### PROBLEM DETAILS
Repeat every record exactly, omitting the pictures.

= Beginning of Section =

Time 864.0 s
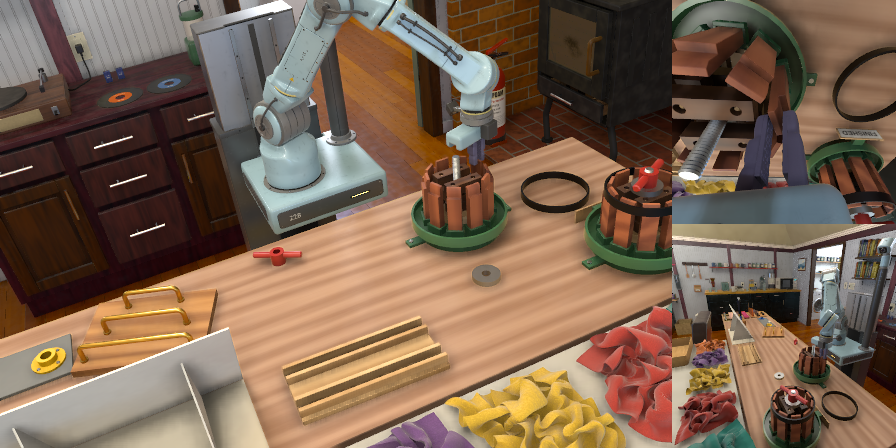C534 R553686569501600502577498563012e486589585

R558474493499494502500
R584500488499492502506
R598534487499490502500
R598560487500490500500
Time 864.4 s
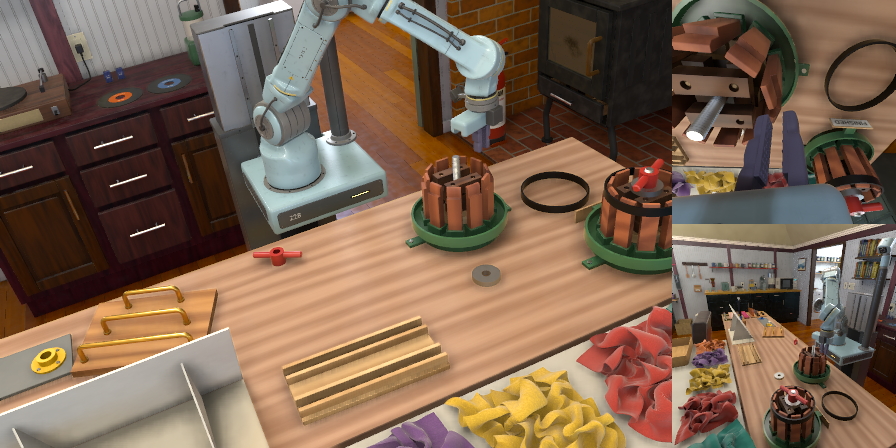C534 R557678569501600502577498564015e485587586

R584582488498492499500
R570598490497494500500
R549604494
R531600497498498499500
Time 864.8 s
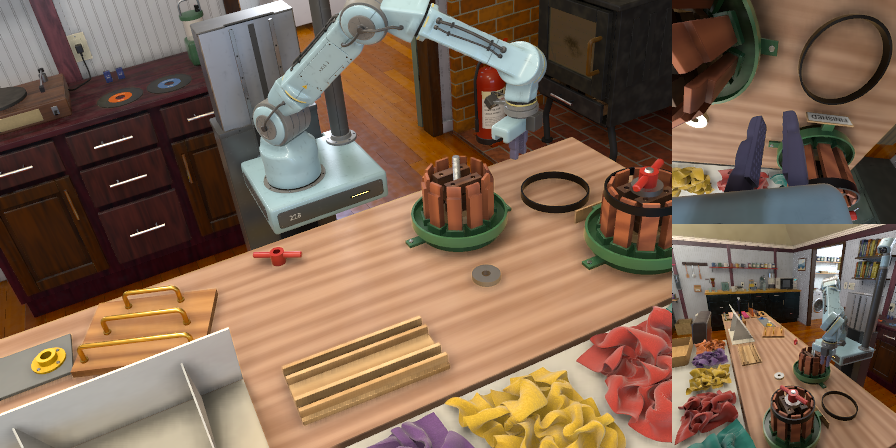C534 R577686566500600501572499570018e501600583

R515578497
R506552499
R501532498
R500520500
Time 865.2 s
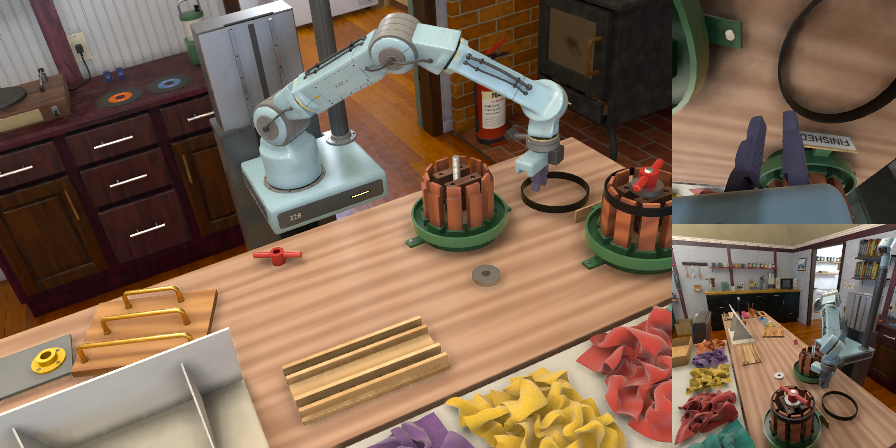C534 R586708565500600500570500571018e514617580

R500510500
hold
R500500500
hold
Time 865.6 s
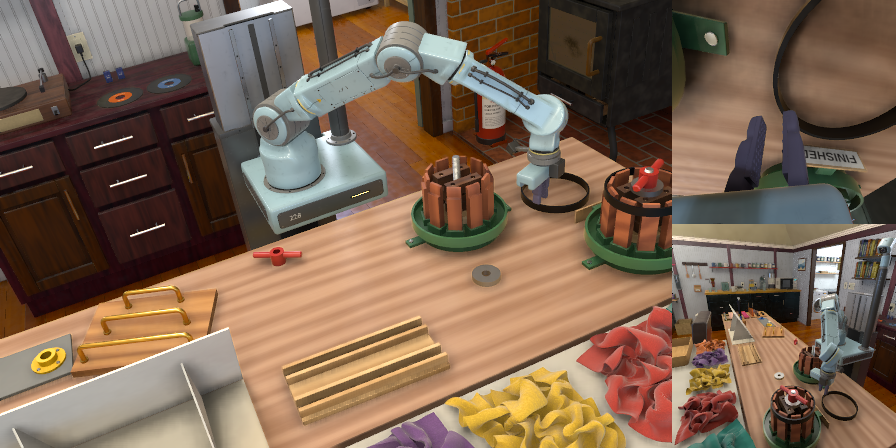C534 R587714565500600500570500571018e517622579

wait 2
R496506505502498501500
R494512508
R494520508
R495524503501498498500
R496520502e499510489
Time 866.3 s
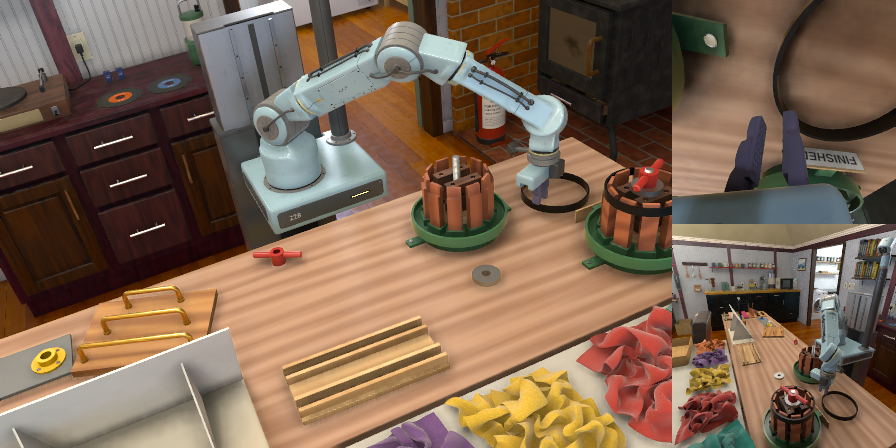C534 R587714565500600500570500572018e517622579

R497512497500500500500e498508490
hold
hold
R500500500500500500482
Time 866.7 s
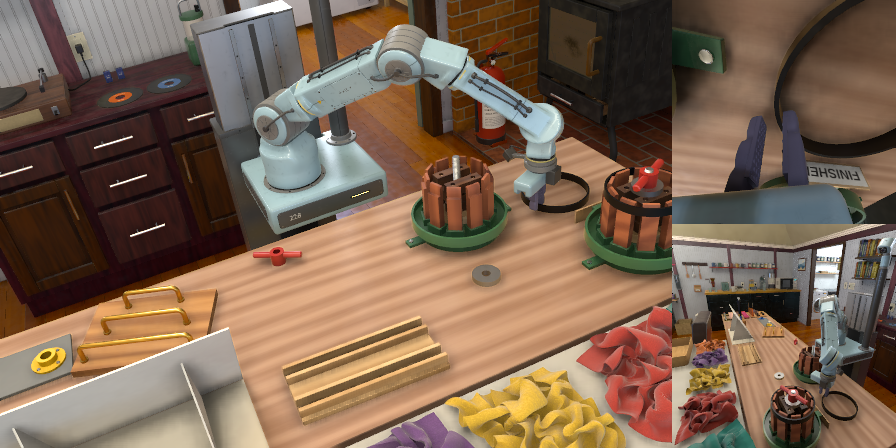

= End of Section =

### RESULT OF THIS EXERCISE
Time 864.0 s
C534 R553686569501600502577498563012e486589585

R558474493499494502500
R584500488499492502506
R598534487499490502500
R598560487500490500500
Time 864.4 s
C534 R557678569501600502577498564015e485587586

R584582488498492499500
R570598490497494500500
R549604494
R531600497498498499500
Time 864.8 s
C534 R577686566500600501572499570018e501600583

R515578497
R506552499
R501532498
R500520500
Time 865.2 s
C534 R586708565500600500570500571018e514617580

R500510500
hold
R500500500
hold
Time 865.6 s
C534 R587714565500600500570500571018e517622579

wait 2
R496506505502498501500
R494512508
R494520508
R495524503501498498500
R496520502e499510489
Time 866.3 s
C534 R587714565500600500570500572018e517622579

R497512497500500500500e498508490
hold
hold
R500500500500500500482
Time 866.7 s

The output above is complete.